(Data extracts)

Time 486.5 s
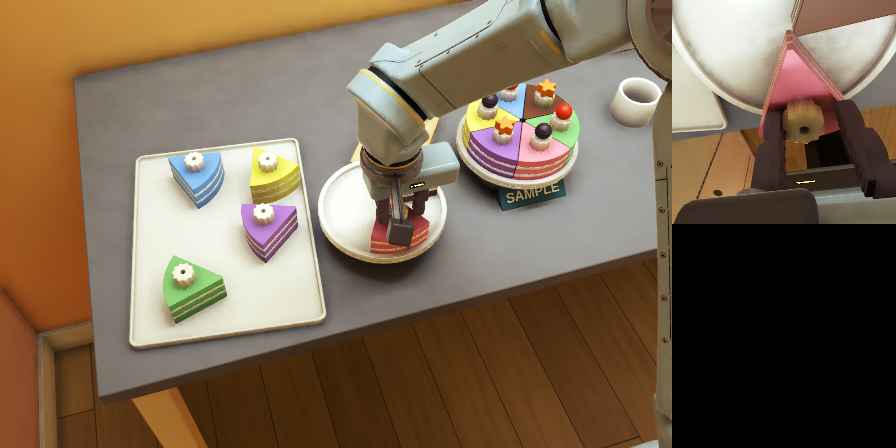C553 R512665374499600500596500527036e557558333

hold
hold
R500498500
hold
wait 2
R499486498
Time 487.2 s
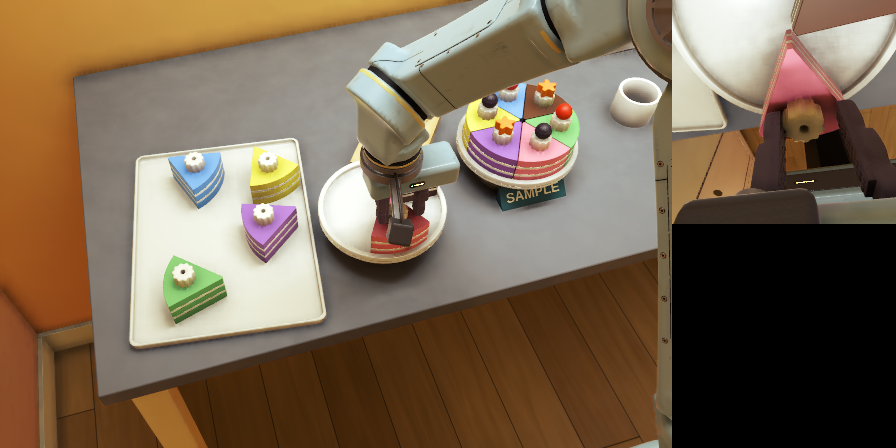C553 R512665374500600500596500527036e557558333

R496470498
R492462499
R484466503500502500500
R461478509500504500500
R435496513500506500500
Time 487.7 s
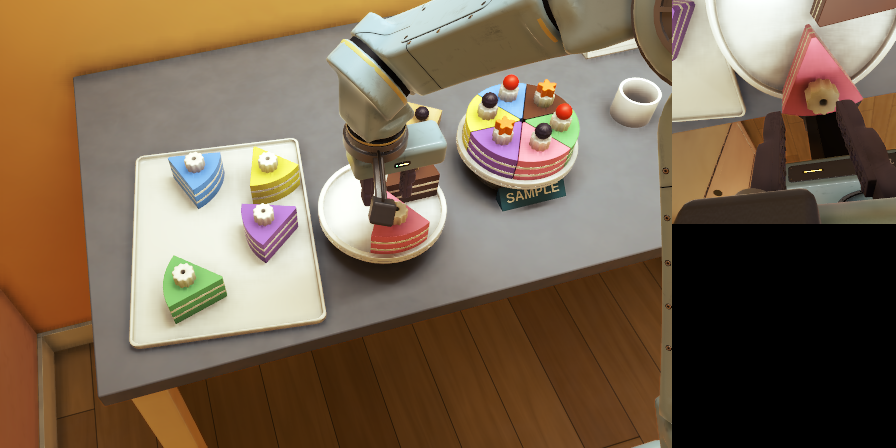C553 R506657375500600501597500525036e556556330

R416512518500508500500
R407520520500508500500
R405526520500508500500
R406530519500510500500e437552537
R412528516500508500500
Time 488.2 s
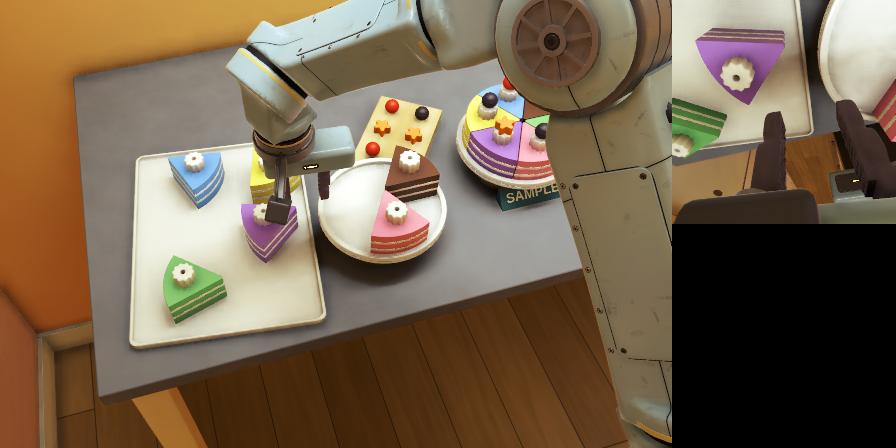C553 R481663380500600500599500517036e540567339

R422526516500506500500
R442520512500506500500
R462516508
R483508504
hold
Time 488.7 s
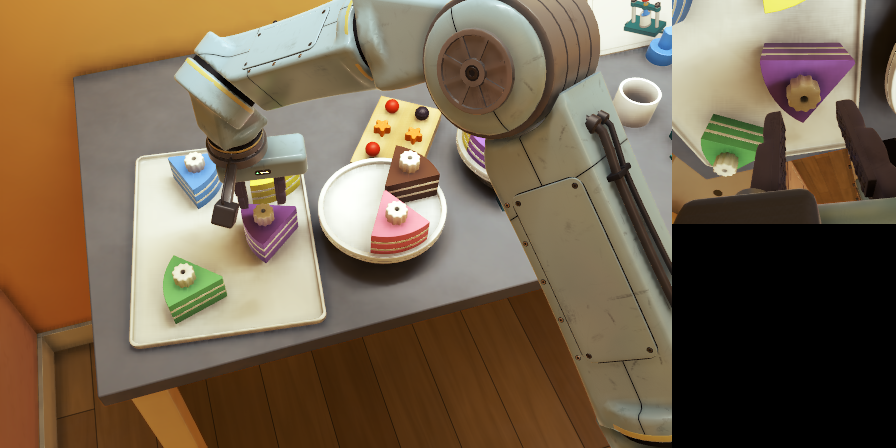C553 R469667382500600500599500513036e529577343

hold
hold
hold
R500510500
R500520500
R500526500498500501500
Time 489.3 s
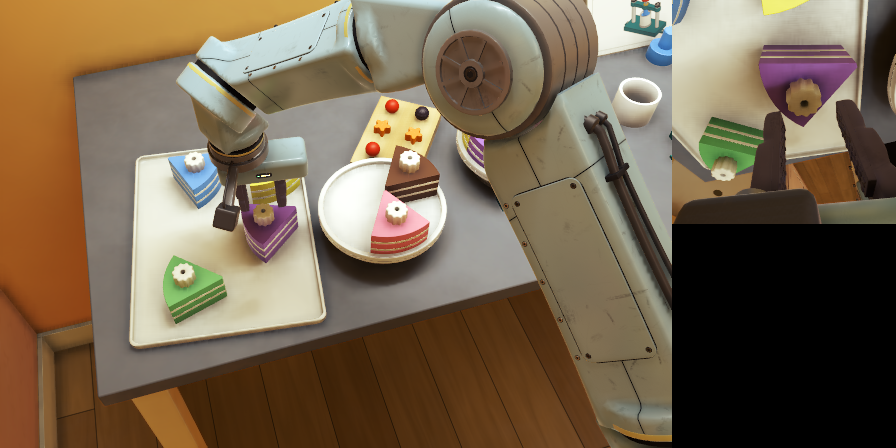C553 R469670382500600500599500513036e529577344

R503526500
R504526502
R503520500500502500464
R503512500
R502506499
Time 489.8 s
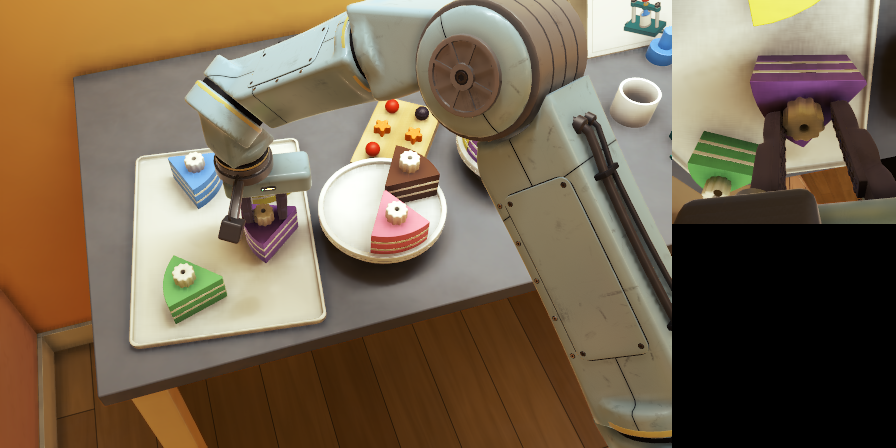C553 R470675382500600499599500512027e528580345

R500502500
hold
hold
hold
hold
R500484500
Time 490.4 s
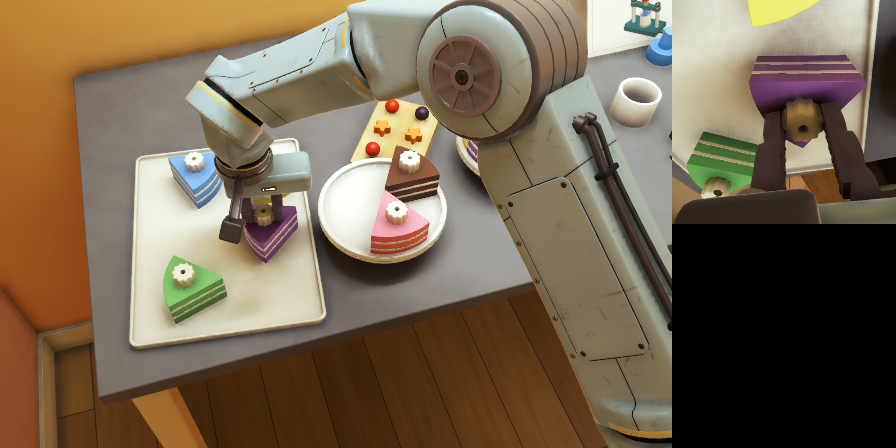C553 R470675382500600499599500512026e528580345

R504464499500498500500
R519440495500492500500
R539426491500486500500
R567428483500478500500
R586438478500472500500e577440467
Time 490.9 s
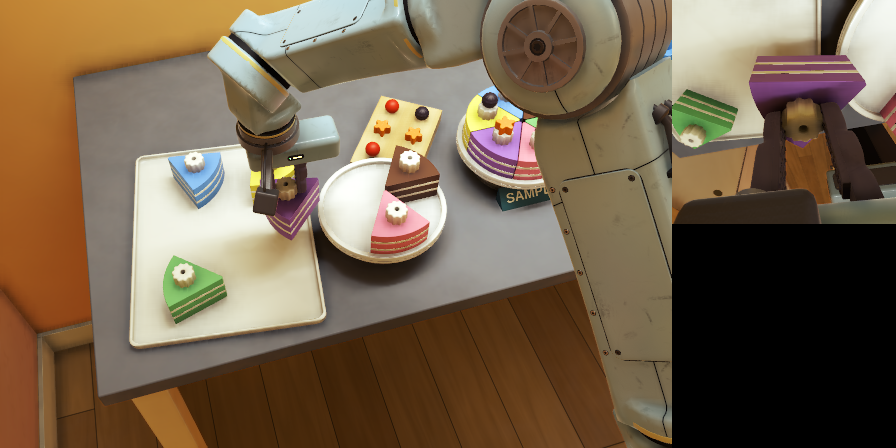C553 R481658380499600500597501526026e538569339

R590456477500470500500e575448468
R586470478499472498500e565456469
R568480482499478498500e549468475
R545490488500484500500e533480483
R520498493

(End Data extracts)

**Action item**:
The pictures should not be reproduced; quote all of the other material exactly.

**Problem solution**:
Time 486.5 s
C553 R512665374499600500596500527036e557558333

hold
hold
R500498500
hold
wait 2
R499486498
Time 487.2 s
C553 R512665374500600500596500527036e557558333

R496470498
R492462499
R484466503500502500500
R461478509500504500500
R435496513500506500500
Time 487.7 s
C553 R506657375500600501597500525036e556556330

R416512518500508500500
R407520520500508500500
R405526520500508500500
R406530519500510500500e437552537
R412528516500508500500
Time 488.2 s
C553 R481663380500600500599500517036e540567339

R422526516500506500500
R442520512500506500500
R462516508
R483508504
hold
Time 488.7 s
C553 R469667382500600500599500513036e529577343

hold
hold
hold
R500510500
R500520500
R500526500498500501500
Time 489.3 s
C553 R469670382500600500599500513036e529577344

R503526500
R504526502
R503520500500502500464
R503512500
R502506499
Time 489.8 s
C553 R470675382500600499599500512027e528580345

R500502500
hold
hold
hold
hold
R500484500
Time 490.4 s
C553 R470675382500600499599500512026e528580345

R504464499500498500500
R519440495500492500500
R539426491500486500500
R567428483500478500500
R586438478500472500500e577440467
Time 490.9 s
C553 R481658380499600500597501526026e538569339

R590456477500470500500e575448468
R586470478499472498500e565456469
R568480482499478498500e549468475
R545490488500484500500e533480483
R520498493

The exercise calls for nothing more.